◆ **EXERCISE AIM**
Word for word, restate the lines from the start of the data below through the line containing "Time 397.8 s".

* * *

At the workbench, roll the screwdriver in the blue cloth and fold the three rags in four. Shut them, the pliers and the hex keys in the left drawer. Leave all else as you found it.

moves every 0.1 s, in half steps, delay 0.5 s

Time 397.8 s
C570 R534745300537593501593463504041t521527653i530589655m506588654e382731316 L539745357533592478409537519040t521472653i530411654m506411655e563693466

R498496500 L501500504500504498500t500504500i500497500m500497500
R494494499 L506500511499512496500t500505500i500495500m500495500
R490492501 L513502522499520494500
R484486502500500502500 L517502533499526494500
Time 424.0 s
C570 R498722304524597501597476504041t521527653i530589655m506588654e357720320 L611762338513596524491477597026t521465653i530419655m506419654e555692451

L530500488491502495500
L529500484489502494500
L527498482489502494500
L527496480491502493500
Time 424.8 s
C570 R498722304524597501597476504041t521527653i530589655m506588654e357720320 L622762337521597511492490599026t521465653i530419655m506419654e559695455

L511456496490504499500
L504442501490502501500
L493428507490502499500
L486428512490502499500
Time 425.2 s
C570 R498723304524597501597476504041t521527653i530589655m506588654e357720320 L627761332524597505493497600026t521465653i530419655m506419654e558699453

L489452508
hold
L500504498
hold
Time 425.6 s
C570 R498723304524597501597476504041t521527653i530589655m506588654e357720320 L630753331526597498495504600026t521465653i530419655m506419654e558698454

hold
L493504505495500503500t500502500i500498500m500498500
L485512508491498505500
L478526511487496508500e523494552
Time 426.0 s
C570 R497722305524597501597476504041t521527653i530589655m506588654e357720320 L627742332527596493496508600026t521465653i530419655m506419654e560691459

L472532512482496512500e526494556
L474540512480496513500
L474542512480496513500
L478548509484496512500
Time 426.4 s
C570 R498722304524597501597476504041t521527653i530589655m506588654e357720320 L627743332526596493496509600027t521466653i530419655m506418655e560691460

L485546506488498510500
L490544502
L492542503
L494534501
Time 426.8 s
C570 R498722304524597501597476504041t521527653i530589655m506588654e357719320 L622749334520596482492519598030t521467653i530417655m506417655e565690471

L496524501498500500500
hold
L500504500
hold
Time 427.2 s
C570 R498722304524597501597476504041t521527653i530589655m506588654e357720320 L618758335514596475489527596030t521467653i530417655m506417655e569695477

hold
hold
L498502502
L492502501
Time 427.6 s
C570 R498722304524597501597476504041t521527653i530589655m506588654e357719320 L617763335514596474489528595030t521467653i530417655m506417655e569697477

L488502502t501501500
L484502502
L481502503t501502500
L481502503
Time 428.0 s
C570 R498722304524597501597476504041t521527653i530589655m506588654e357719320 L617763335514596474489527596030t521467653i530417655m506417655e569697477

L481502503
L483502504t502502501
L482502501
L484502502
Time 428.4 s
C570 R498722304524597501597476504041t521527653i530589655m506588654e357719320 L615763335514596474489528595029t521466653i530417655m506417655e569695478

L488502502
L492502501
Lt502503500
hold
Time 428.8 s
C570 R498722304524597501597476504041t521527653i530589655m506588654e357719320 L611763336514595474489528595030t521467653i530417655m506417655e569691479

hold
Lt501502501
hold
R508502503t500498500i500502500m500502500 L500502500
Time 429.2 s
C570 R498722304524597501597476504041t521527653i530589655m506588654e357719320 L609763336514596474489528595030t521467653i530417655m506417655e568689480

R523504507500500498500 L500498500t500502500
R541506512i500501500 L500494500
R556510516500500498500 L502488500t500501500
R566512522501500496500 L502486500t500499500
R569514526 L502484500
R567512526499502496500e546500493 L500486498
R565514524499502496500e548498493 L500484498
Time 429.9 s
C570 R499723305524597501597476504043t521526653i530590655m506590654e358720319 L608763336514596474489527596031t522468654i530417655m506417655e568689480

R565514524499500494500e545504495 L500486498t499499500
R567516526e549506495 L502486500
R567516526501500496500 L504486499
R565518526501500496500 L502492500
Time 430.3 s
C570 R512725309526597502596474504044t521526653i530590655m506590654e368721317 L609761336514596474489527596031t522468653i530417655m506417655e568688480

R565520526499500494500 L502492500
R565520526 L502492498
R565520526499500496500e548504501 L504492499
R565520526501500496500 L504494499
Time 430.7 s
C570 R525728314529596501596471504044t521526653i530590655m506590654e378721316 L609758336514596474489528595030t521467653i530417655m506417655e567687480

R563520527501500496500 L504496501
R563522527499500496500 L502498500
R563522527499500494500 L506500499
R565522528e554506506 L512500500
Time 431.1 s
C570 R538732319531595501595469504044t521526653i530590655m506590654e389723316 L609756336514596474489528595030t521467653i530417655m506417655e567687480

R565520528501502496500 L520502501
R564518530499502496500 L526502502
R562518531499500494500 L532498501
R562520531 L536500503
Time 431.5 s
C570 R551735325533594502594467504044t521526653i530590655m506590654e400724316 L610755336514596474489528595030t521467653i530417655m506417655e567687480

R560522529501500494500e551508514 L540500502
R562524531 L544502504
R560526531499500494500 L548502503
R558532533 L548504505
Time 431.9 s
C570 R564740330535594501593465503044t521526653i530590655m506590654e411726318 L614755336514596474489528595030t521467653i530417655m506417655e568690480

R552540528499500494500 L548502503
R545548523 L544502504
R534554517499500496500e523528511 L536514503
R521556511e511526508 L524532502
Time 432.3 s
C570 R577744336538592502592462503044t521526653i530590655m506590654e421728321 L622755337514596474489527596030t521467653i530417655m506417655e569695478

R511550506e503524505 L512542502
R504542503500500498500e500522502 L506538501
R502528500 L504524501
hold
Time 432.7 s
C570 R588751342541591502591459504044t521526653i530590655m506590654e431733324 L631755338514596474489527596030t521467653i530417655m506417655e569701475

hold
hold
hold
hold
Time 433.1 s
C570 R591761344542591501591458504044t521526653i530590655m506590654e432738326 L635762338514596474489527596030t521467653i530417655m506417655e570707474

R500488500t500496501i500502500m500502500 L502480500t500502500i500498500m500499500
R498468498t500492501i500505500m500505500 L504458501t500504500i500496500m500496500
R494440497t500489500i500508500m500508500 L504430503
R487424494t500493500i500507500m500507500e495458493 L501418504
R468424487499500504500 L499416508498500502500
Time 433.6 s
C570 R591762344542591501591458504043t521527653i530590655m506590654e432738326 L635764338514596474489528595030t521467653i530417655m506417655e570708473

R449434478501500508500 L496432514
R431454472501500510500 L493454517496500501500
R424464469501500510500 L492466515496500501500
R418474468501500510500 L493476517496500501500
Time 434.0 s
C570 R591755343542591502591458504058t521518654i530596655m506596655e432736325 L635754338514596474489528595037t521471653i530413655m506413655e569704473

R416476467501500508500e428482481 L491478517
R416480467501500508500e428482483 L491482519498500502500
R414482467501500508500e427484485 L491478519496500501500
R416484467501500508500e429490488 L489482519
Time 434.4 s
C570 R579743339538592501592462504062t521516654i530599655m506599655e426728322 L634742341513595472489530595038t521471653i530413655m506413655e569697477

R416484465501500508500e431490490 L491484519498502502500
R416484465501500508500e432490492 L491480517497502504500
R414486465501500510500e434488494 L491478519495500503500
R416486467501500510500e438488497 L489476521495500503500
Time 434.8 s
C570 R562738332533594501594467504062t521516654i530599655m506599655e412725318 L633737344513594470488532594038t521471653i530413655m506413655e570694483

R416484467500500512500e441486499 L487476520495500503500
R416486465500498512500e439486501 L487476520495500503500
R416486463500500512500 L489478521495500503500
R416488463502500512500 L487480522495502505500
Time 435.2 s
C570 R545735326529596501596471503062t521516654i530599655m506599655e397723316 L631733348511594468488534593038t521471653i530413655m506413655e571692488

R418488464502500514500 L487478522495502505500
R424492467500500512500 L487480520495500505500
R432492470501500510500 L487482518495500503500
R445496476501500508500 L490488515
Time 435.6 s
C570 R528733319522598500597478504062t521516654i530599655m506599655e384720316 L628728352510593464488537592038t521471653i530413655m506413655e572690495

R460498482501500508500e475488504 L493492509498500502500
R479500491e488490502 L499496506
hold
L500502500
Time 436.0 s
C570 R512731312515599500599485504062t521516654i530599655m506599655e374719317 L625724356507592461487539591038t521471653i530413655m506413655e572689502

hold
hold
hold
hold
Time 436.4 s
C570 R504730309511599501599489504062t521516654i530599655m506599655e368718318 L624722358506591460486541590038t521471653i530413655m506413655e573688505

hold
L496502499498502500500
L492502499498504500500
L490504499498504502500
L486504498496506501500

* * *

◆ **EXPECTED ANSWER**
At the workbench, roll the screwdriver in the blue cloth and fold the three rags in four. Shut them, the pliers and the hex keys in the left drawer. Leave all else as you found it.

moves every 0.1 s, in half steps, delay 0.5 s

Time 397.8 s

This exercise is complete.